Comment 10 Jeff Cody 2017-01-26 22:43:58 UTC
The block job can be forced cancel, by adding the option "force":true, e.g.:


{ "execute": "block-job-cancel", 
      "arguments": { 
           "device": "drive-scsi0-0-0",
            "force":true
       }
}


I'm not sure if this was tried in the originally reported version of qemu or not, and perhaps the option was broken; either way, it works with the current upstream QEMU and with v2.8.0 if you pass in "force":true. 

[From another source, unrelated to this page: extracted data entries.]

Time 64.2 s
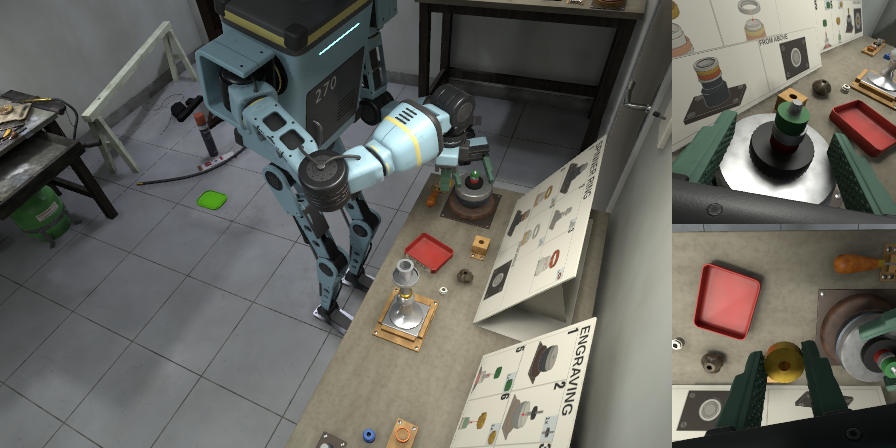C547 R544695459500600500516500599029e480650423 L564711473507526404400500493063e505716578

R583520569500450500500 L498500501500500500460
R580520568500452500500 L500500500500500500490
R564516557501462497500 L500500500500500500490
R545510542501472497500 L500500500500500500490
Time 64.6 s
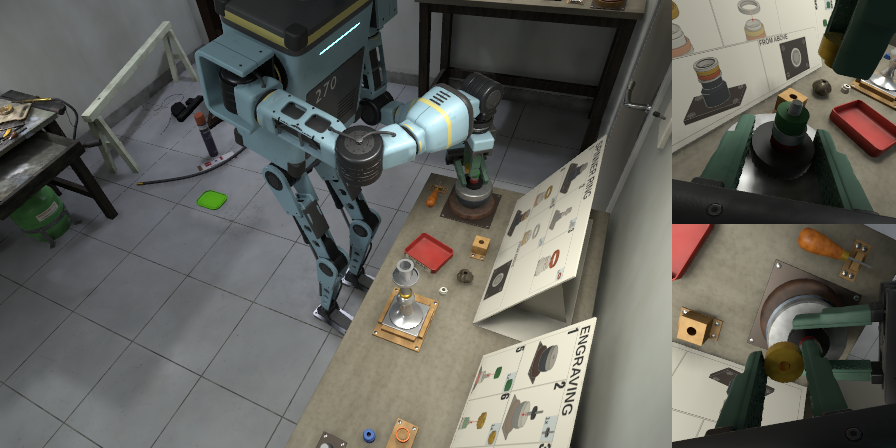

Verified working on upstream QEMU v2.8.0 and master, here are the relevant QAPI commands and responses:

{ "execute": "qmp_capabilities" }
{"return": {}}

{
    "arguments": {
        "device": "virtio0",
        "format": "qcow2",
        "mode": "absolute-paths",
        "sync": "full",
        "on-source-error": "stop",
        "on-target-error": "stop",
        "target": "iscsi://192.168.15.180/iqn.2017-01.com.quasiquark:for.all/2"
    },
    "execute": "drive-mirror"
}

Formatting 'iscsi://192.168.15.180/iqn.2017-01.com.quasiquark:for.all/2', fmt=qcow2 size=272730423296 encryption=off cluster_size=65536 lazy_refcounts=off refcount_bits=16
{"return": {}}
qemu-system-x86_64: iSCSI Failure: SENSE KEY:ILLEGAL_REQUEST(5) ASCQ:LBA_OUT_OF_RANGE(0x2100)
{"timestamp": {"seconds": 1485469318, "microseconds": 327399}, "event": "BLOCK_JOB_ERROR", "data": {"device": "virtio0", "operation": "write", "action": "stop"}}

{ "execute" : "query-block-jobs" }
{"return": [{"io-status": "nospace", "device": "virtio0", "busy": false, "len": 4023386112, "offset": 9961472, "paused": true, "speed": 0, "ready": false, "type": "mirror"}]}


First without the force option:
{ "execute": "block-job-cancel", "arguments": { "device": "virtio0" } }
{"error": {"class": "GenericError", "desc": "The block job for device 'virtio0' is currently paused"}}


Now with the force option:
{ "execute": "block-job-cancel", "arguments": { "device": "virtio0", "force":true } }
{"return": {}}
{"timestamp": {"seconds": 1485470262, "microseconds": 134118}, "event": "BLOCK_JOB_CANCELLED", "data": {"device": "virtio0", "len": 4023386112, "offset": 9961472, "speed": 0, "type": "mirror"}}

{ "execute" : "query-block-jobs" }
{"return": []}



I am moving this to POST with a fixed-in-version of 2.8.0 to be safe, so that it can be retested by QE.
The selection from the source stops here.